Siblings Babysitting

Any mom who has multiple kids has at some point thought, "Should I let them sit for each other, or will it turn into a WWF match?" Siblings sitting for siblings can be challenging, especially when there's no incentive for them to do the job right. But never fear — even the most stubborn big brother or sister can become a good babysitter with the right coaxing. Read on for tips on how to ensure that your siblings don't end up reenacting the Trojan Wars.

Establish authority
Often, when sibling sitting jobs go sour, it's because the sibling who is left in charge of the kids has not received enough authority or grown-up privileges in previous interactions with you, their parent. In order for the younger siblings to obey another sibling, they need to start seeing that sibling as an authority figure. The most credible way to establish this is through your actions. Find ways to let your kids know that, for instance, Cindy is now a "grown-up." This might mean letting her sit in the front seat of the car, upping her allowance or even just changing your tone of voice with her.

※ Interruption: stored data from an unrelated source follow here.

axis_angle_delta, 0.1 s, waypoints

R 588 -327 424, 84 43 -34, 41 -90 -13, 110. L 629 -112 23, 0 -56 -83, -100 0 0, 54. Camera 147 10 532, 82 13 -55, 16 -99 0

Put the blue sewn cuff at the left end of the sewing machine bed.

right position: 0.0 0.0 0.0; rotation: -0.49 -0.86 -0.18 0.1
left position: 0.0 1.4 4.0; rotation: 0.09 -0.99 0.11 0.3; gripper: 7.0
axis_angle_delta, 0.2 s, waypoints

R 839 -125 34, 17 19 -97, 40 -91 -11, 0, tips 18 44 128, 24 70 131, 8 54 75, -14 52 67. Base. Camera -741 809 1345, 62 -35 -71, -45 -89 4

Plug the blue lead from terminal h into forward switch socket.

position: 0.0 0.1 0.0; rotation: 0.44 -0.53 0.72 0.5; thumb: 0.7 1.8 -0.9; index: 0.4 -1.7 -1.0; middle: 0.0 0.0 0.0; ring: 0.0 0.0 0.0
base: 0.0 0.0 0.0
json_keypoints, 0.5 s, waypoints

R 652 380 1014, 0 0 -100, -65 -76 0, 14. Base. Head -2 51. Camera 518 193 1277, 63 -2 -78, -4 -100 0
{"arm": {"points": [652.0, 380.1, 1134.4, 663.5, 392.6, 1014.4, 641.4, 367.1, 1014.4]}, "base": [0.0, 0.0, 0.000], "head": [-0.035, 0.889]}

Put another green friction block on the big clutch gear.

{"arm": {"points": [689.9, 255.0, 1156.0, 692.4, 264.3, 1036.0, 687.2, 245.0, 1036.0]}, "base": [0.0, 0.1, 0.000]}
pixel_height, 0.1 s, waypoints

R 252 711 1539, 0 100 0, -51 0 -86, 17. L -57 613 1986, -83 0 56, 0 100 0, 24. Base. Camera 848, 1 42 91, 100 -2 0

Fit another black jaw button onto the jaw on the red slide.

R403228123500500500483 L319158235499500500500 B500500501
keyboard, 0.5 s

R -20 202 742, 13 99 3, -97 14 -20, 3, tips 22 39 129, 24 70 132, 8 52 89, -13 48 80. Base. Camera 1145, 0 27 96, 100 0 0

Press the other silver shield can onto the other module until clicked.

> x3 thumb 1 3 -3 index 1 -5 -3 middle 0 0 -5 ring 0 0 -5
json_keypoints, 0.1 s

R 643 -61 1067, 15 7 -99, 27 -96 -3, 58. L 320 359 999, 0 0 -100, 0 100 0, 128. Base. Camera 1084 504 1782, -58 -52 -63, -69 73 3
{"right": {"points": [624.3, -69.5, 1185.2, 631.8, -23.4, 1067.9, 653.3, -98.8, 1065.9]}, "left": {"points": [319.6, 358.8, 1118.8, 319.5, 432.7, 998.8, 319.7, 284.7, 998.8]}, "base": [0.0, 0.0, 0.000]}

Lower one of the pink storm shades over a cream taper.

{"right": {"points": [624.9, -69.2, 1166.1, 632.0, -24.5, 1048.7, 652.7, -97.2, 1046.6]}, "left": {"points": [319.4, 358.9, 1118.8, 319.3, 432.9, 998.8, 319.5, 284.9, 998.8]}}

If you don't establish for some time before the job that Cindy is in change of her younger siblings at age 12, and start treating her as such, two things will happen. First, the kids will walk all over her when you leave the house, and second, Cindy herself will revert to "kid mode" and be much more likely to yell back and start swinging when they act up with her. Kids who are treated like adults begin acting like adults. It's that simple.